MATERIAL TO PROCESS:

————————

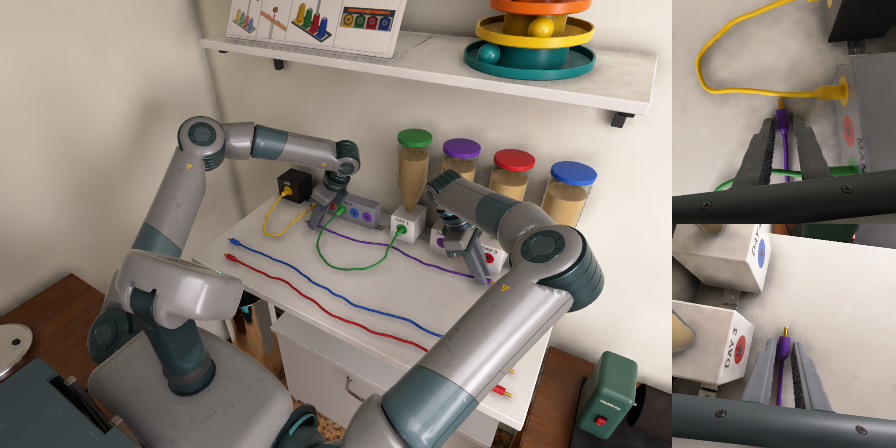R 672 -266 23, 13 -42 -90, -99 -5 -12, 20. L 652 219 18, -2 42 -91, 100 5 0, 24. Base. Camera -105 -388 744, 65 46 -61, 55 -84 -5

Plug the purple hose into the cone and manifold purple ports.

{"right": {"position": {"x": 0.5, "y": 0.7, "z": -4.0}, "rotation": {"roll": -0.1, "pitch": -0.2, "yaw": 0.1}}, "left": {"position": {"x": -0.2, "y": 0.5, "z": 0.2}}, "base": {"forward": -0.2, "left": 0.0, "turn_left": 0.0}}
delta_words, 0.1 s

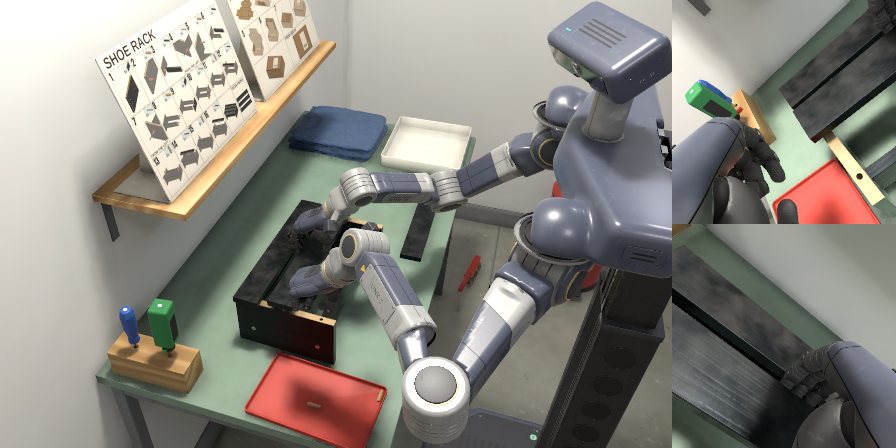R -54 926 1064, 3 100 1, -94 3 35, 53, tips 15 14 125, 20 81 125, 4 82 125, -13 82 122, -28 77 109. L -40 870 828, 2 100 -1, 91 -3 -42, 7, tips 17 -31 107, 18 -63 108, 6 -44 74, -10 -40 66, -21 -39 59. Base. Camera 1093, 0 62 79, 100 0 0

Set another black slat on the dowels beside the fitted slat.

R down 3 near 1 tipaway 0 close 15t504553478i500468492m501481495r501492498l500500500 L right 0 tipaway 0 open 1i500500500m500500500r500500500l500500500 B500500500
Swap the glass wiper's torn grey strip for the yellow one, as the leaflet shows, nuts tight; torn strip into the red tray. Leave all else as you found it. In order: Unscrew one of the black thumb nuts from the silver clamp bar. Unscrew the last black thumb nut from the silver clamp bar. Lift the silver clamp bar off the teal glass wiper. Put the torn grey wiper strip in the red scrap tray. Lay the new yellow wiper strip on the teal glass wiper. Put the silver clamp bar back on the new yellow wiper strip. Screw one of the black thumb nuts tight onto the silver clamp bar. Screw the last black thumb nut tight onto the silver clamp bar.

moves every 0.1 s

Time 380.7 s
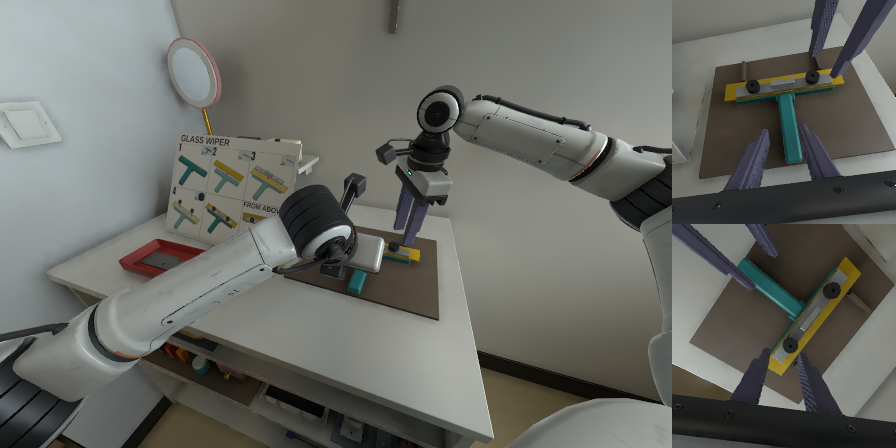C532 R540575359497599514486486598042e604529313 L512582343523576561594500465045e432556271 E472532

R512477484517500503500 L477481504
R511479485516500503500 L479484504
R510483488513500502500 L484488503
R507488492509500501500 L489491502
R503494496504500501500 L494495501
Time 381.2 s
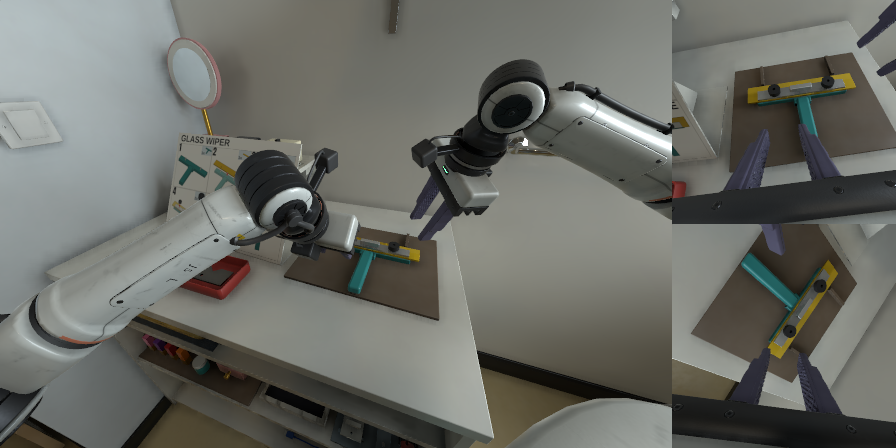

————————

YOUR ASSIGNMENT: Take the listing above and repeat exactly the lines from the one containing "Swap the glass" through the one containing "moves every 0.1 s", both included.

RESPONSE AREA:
Swap the glass wiper's torn grey strip for the yellow one, as the leaflet shows, nuts tight; torn strip into the red tray. Leave all else as you found it. In order: Unscrew one of the black thumb nuts from the silver clamp bar. Unscrew the last black thumb nut from the silver clamp bar. Lift the silver clamp bar off the teal glass wiper. Put the torn grey wiper strip in the red scrap tray. Lay the new yellow wiper strip on the teal glass wiper. Put the silver clamp bar back on the new yellow wiper strip. Screw one of the black thumb nuts tight onto the silver clamp bar. Screw the last black thumb nut tight onto the silver clamp bar.

moves every 0.1 s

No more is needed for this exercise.